Many emerging media outlets at the time were tasked with introducing new concepts and meeting people's needs for understanding and investment. For example, if I wanted to invest in this field, what did I need to know? What data should I pay attention to? What kind of analytical logic should I learn? This period was more knowledge- and concept-oriented. However, before the ICO era and after the Meme era, the industry leaned more towards "information trading," especially the so-called "news trading" model after "Equation News."

I vividly remember that during the ICO era, Mr. Wu's pronouncements were frequently cited by many overseas English media outlets. Information about ICO projects and trading platforms was often perceived as influencing market price fluctuations. Back then, the foundation of cryptocurrencies was quite weak, and in today's meme era, it seems little has been left, reduced to short-term PvP games or manipulation.

At this stage, the value of news media leans more towards serving transactions—on-chain data and market fluctuations become the main content of news flashes. Especially with the emergence of platforms like Lookonchain, which Mr. Wu just mentioned, or other Twitter accounts that track on-chain addresses, their appearance has changed the entire content structure of cryptocurrency media. This is also evident in the content proportions of many media flash reports, where the coverage is largely highly correlated with meme price fluctuations and on-chain address changes.

Liu Feng: But from what I've been listening to, you're all basically describing a phenomenon: what people like to do now is help users make money by providing transaction-related information. My question is—do you really believe the media can do this? Are you confident that "the media can help readers make money"?

Jack: Of course not, unless you yourself are a trader (P Xiaojiang). But if you are a media person, this actually contradicts the ethical principles of traditional media; in essence, it's "calling for trades."

The role of insight and subjective judgment in investment information

Liu Feng: So Colin, are you confident in answering this question? In other words, can you create content that guarantees everyone will make money?

Colin: Let me give you two small examples. These might seem like minor details. For instance, when USDC was involved in the Silicon Valley Bank collapse, the market panicked, and many people started selling USDC. I posted a comment on my Twitter at the time, and my assessment was: because USDC and Coinbase have a very high degree of synergy, if USDC really had problems, Coinbase would definitely step in, either by providing loans or by acquiring it directly.

Much later, I was having dinner with a friend who told me, "I decided not to sell USDC because I saw your tweet, and it really saved me a lot of money." Of course, I was thinking, "You didn't even share any of the money you saved with me, haha." But it's true, as it turned out, Coinbase did prepare billions of dollars in loans to support USDC and even considered acquiring it.

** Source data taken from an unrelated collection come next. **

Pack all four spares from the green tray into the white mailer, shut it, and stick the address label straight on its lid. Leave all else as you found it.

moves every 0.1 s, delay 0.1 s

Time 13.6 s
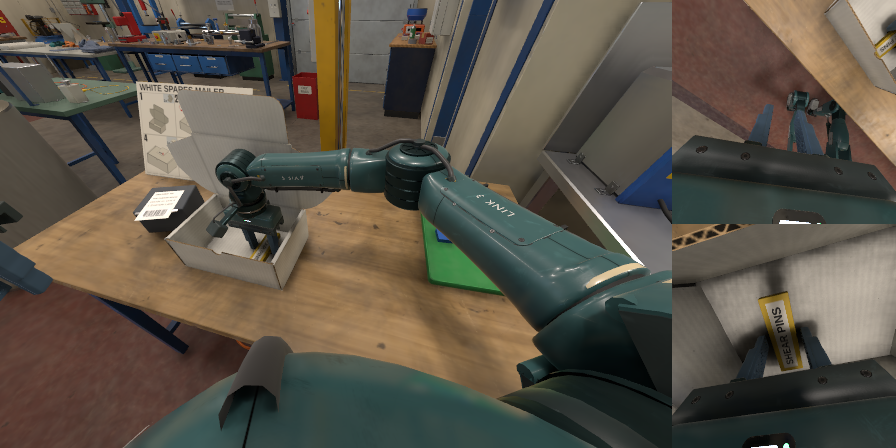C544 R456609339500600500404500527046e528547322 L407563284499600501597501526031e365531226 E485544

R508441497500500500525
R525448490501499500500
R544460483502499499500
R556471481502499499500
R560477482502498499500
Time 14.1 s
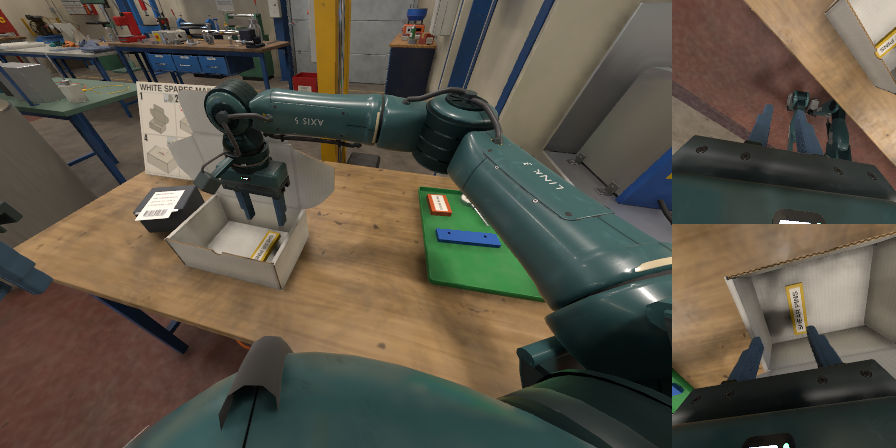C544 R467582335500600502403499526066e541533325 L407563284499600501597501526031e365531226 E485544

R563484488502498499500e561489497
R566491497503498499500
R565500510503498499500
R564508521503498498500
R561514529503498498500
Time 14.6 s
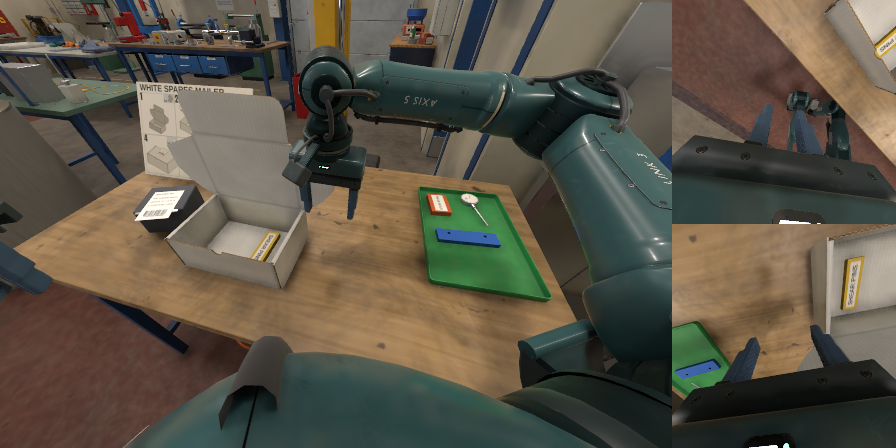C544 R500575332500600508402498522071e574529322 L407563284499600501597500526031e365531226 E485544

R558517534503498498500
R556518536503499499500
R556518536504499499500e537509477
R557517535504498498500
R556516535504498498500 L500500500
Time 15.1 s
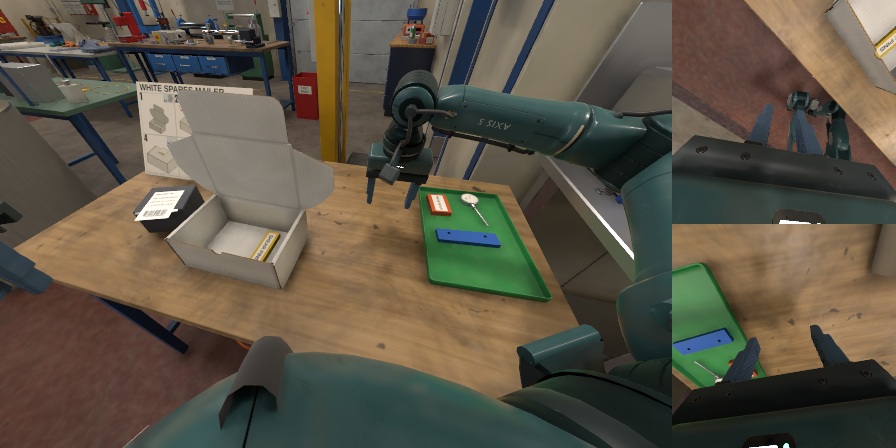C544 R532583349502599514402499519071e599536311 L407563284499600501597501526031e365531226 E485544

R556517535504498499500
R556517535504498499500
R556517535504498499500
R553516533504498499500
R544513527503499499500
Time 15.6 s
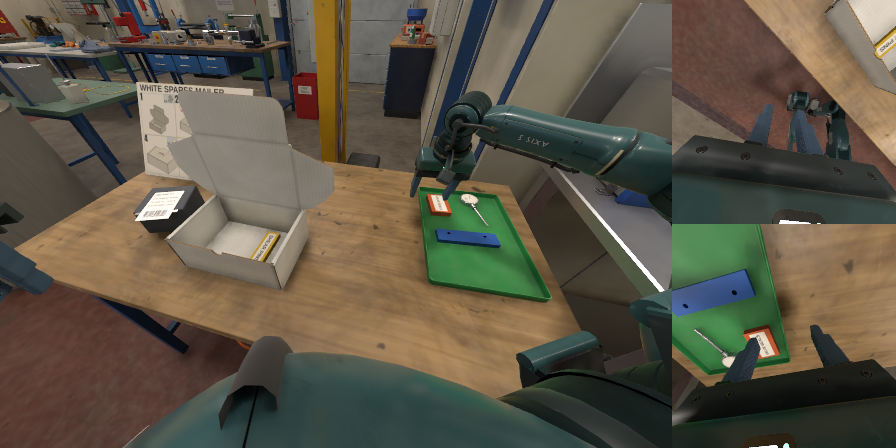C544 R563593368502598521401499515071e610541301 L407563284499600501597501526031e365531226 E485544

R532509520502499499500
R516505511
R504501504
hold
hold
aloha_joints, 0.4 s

Of course, that tweet isn't news; it's just my personal judgment. Could you write it as a news article? Actually, no. Because it's just a speculation, it might be right, it might be wrong, and I'm about 70-80% sure.

Liu Feng: I would categorize this kind of content as "insight." It stems from your understanding and judgment of information, a subjective interpretation. Such judgments are often highly accurate, but inherently, they also have a probability of being wrong. Although your friend thanked you, from my perspective as a media professional, your tweet is essentially more like "investment advice," not a "news product" in the strict sense.

This is what I really want to emphasize: if we truly analyze the nature of information, on the one hand, it can be "facts"—clear, verifiable black-and-white content, which we can categorize as factual. But information can also be "opinions" or "insights," which are subjective and difficult to verify. It might seem right in hindsight, but it could also be wrong.

This kind of uncertain content occupies a place in many so-called "money-making effects" or "money-making opportunities" today. Some people make money because they draw a subjective conclusion with a high success rate based on facts, and then make a successful transaction. However, if we look at it from the perspective of a media outlet that "takes facts as its core obligation," this subjective judgment cannot directly lead to the conclusion of "whether or not it is possible to make money."

If you're providing investment conclusions that are clearly recommendations, then that's more like what an investment advisor should be doing. In this case, we often see them citing reports from investment banks or research institutions in the media, where these institutions provide asset valuations, etc. I think this distinction makes the distinction quite clear.

Colin: Yes, I think your categorization is beyond question. This also brings us back to the essence of news. For a news story to be valid, it can't be like a personal judgment, requiring only 70%, 80%, or even 90% accuracy. A news story should ideally be 95% or even 100% accurate. In other words, if you're trying to make money by publishing news, it's very difficult.

Of course, as Jack just mentioned, tracking unusual activity on Memecoin or quickly publishing exchange announcements like "Equation News" might be one of the few ways to achieve this. But as Professor Liu just said, this kind of "Equation News" model doesn't seem to have long-term sustainability. What I'm trying to say is that it's extremely difficult for media outlets to become a channel for making money.

Liu Feng: Actually, some media outlets have indeed helped users make money, right?

Colin: Not entirely. I think a more accurate statement is that users have a very strong desire to "make money through media".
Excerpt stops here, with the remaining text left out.